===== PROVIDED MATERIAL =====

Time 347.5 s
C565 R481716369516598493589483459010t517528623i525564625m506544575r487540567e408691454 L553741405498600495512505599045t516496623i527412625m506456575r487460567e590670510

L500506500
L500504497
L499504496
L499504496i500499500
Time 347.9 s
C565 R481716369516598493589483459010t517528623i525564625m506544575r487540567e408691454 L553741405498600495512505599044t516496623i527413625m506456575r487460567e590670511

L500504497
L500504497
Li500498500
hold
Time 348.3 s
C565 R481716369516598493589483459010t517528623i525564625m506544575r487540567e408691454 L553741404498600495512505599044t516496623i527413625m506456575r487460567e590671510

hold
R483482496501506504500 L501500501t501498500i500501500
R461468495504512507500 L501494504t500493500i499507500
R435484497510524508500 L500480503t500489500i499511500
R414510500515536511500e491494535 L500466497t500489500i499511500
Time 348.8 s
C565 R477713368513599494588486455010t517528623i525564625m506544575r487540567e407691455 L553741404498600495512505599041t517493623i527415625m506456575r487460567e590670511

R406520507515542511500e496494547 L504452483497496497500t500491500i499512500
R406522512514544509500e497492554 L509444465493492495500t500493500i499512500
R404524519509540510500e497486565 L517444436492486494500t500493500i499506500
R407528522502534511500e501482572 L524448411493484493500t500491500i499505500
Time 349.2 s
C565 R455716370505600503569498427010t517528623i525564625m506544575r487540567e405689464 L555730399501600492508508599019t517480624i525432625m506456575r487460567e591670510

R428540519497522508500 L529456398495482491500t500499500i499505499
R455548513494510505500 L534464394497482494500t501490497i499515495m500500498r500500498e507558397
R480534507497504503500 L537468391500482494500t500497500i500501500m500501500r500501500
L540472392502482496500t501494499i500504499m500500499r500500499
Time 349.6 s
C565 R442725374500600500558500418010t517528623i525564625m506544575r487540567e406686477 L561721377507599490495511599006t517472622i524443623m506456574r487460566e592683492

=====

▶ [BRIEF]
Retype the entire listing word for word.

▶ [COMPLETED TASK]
Time 347.5 s
C565 R481716369516598493589483459010t517528623i525564625m506544575r487540567e408691454 L553741405498600495512505599045t516496623i527412625m506456575r487460567e590670510

L500506500
L500504497
L499504496
L499504496i500499500
Time 347.9 s
C565 R481716369516598493589483459010t517528623i525564625m506544575r487540567e408691454 L553741405498600495512505599044t516496623i527413625m506456575r487460567e590670511

L500504497
L500504497
Li500498500
hold
Time 348.3 s
C565 R481716369516598493589483459010t517528623i525564625m506544575r487540567e408691454 L553741404498600495512505599044t516496623i527413625m506456575r487460567e590671510

hold
R483482496501506504500 L501500501t501498500i500501500
R461468495504512507500 L501494504t500493500i499507500
R435484497510524508500 L500480503t500489500i499511500
R414510500515536511500e491494535 L500466497t500489500i499511500
Time 348.8 s
C565 R477713368513599494588486455010t517528623i525564625m506544575r487540567e407691455 L553741404498600495512505599041t517493623i527415625m506456575r487460567e590670511

R406520507515542511500e496494547 L504452483497496497500t500491500i499512500
R406522512514544509500e497492554 L509444465493492495500t500493500i499512500
R404524519509540510500e497486565 L517444436492486494500t500493500i499506500
R407528522502534511500e501482572 L524448411493484493500t500491500i499505500
Time 349.2 s
C565 R455716370505600503569498427010t517528623i525564625m506544575r487540567e405689464 L555730399501600492508508599019t517480624i525432625m506456575r487460567e591670510

R428540519497522508500 L529456398495482491500t500499500i499505499
R455548513494510505500 L534464394497482494500t501490497i499515495m500500498r500500498e507558397
R480534507497504503500 L537468391500482494500t500497500i500501500m500501500r500501500
L540472392502482496500t501494499i500504499m500500499r500500499
Time 349.6 s
C565 R442725374500600500558500418010t517528623i525564625m506544575r487540567e406686477 L561721377507599490495511599006t517472622i524443623m506456574r487460566e592683492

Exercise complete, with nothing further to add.